Por cierto, usar expresiones apocalípticas como la que acabo de hacer –muy del estilo de «no hay nadie más moderno que Kurosawa», «tú qué sabes del sexo si no has leído a Henry Miller», «Madonna lo hizo primero»-, también forman parte del vocabulario de un escritor que no sabe argumentar, por eso declara su conocimiento absoluto.
Sólo la filosofía de Santo Tomás de Aquino se da el atributo de la eternidad, o sea, es la única por la que se puede acceder a la verdad inmutable, absoluta. Y aún eso está en duda en nuestros días.
Dicho sea de paso, hace falta un cursito de filosofía a algunos escritores, en orden a que adquieran un método de investigación, una estructura lógica, algo de rigor, que se vuelve necesario en toda exposición de cualquier tópico, ya sea literario o trivial.
Recomiendo iniciarse en la lectura de Elí de Gortari, maestro de la materia de Lógica en la UNAM en aquellos años de esplendor universitario. Sus manuales están por doquier, incluso, se pueden bajar de la internet.

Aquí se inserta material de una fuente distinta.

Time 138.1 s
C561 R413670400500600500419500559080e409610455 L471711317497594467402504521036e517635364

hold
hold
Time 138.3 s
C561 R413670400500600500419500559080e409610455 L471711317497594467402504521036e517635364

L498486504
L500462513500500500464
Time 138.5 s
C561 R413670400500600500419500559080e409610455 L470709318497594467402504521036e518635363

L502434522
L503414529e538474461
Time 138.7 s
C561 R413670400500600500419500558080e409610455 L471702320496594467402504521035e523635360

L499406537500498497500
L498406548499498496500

¿Se pierde el encanto en los lectores cuando saben que su escritor favorito –por ser más cercano a su círculo social-, no sabe lo todo? ¿Qué tan grave es que el escritor confiese que apenas está estudiando un tema o que de plano diga que no ha leído tal o cual libro?
Estrictamente hablando, sólo la muerte es grave. Lo demás, son cursilerías. En este sentido, nuestro lector nos perdonaría la falla, lo provisional de los escritos, incluso, llegaría a crear más simpatía por nosotros.
De lo contrario, dada la época que vivimos que el flujo de información es mayor cada año y que nuestros lectores acceden a ella -sin mucho criterio- y que en un determinado momento se darán cuenta que falseamos lo que ofrecemos como verdad, en otras palabras, ocurriría la desacralización del escritor como autoridad moral dentro de su sociedad. A ella le encanta demoler ídolos, pero… ¿al escritor le gustaría ser expuesto en su ignorancia?